リヤーが滑るので柔らかくしたらグリップが上がるセッティング

リヤーが滑るので柔らかくしたらグリップが上がるセッティング

あり得ないと思っていた「スプリングを柔らかくする」という方法について。

スプリングを交換するとき

当然のようにダンパーのセッティング変更を前提に話を今まで進めてきましたが、もう一つスプリングを柔らかくする方法もあるわけです。

おおよそ、やってはいけないセッティングなんてありません。

過程も方法もどうでも良く、結果が良ければOKです。

しかしこの場面ではNGだとおもいます。

確かに、スプリング(スプリングレート)を柔らかくするとトラクションが上がるとか車勢(姿勢)がリア下がりになるとか言われます。

実際には柔らかくなるという感覚はさておき、ストローク量が増えるのが一番の変更理由(特長)になると思います。

要は、たとえば1Gと2Gの姿勢の差が大きくなるということです。

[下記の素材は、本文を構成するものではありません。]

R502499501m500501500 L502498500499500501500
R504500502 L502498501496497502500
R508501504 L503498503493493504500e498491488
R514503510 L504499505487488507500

この場面ではイニシャルは何の意味もありません。

したがって、「スプリングを変更したらリア―のグリップが上がった」というのはたとえそれが事実だとしてもそのまま使える決定事項ではなく、間違ってもそれがそのままセッティングテクニックにはなりえないということです。なぜなら、そこ以外がめちゃくちゃになっているはずだからです。

「そんなことはない」という方は、たぶん、次のようなことが秘密裏に行われているのをご存じないだけではないかと思います。

ライダーに「リアが滑るからスプリングを柔らかくしてくれ」といわれたメカニックは既に持っているディメンジョンデータをもとに車高を変え、イニシャルを変え、ダンパー設定を変えて今までのセッティングが無駄にならないようなスプリングレートと長さを特定できるような、セッティングテクニック(データと経験)をもってしてライダーの発言を活かしつつセッティングの変更を行ったのではないでしょうか?

この場合、そもそも、ライダーが決めるのではなくスタッフにお伺いを立てれば全然別のアプローチになったかもしれないし、あるいは、

「スプリング交換とその他のパーツの設定変更」が約されて「スプリング交換」になってしまったのかもしれません。しかし、これは約しすぎだし、肝心なほうを省くなんて。

 

数字が大事

 

因みに最低限1G、2G、0Gのディメンジョンは計測しておかないと計画性のあるセッティングはできません。

今回の場合はさらに前後のスプリングレートからの縮み具合のデータも必要です。

フルブレーキング時、コーナイング時、立ち上がり時など様々な場面のディメンジョンをもとに、どこをどう変えるか検討していきます。

もちろんディメンジョン+ライディングのセットで組み合わせます。

 

先の1G,2Gのデータですがライダー乗車時と、空車時のデータも区別して計測しておくと、ライダーがバイクの上で何をできるか、その効果などを具体的な数値で予想できたりします。

 

ディメンジョン等の計測ツールを提供しているサイトを見つけました ⇒ Ez Custom Bikes

 

 

 

やっぱりダンパーの話ということで

因みに、スプリング(スプリングレートが柔らかく全長が同じ)だけを交換したら、バンキング時の挙動が変わりすぎて、リアのグリップどころじゃない事でしょう。

これがもしも、そうでもなかったら、そもそも全体のセッティングが適正じゃなく問題はそれ以前ということになってしまいます。

もしも本当にこれだけ(リアのグリップ)の理由でスプリングを変更するにしても、マシンの性格からポリシーからライディングからすべてを考量してじゃないと、その選択に踏み切れないような気がします。

例えばライダー含めた車重に最適な柔らかさのスプリングにイニシャルかけまくった、あまりストロークしないホンダと、だれでも乗れる硬めのスプリングをイニシャルかけずにストロークさせやすくして乗りやすくしたヤマハみたいな(根拠ありません)。このバランスを崩すと完全に迷子になったりします。

なのでやはり今回はダンパーを弱める程度の話にとどめましょう。

ということで現状は、そのまま鵜呑みにしてはいけないけど、じゃあどうすればいいのか、どう理解すればいいのかの回答は無のままです。

個人的には、リアーが滑るのだったら、まずはライディングを変えて、その結果出た不都合をセッティングでどうこう、っていうのが前向きな気がします。

これが本当にセッティングだけで改善するのかは?

 

次回があるとしたら、

このような時に、そもそもフロントがどうなっていて、これをどうとらえて、リアの挙動の改善に結びつけるかということなどを。

 

では。

 

 

このネタの要素はまだまだ山盛りなので、この話は終わったわけではありません。

これだけで1年分ぐらいありそうです。

 

おおよそすべての事象を振動、振幅、慣性などで言い表すことができたりして、それをコントロールするがスプリングなりダンパーなりライディングなので、バイクは面白い。